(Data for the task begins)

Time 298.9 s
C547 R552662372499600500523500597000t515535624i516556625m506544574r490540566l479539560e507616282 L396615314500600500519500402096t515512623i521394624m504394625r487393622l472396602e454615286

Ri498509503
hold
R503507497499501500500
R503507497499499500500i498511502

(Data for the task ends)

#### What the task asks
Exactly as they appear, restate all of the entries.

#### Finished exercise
Time 298.9 s
C547 R552662372499600500523500597000t515535624i516556625m506544574r490540566l479539560e507616282 L396615314500600500519500402096t515512623i521394624m504394625r487393622l472396602e454615286

Ri498509503
hold
R503507497499501500500
R503507497499499500500i498511502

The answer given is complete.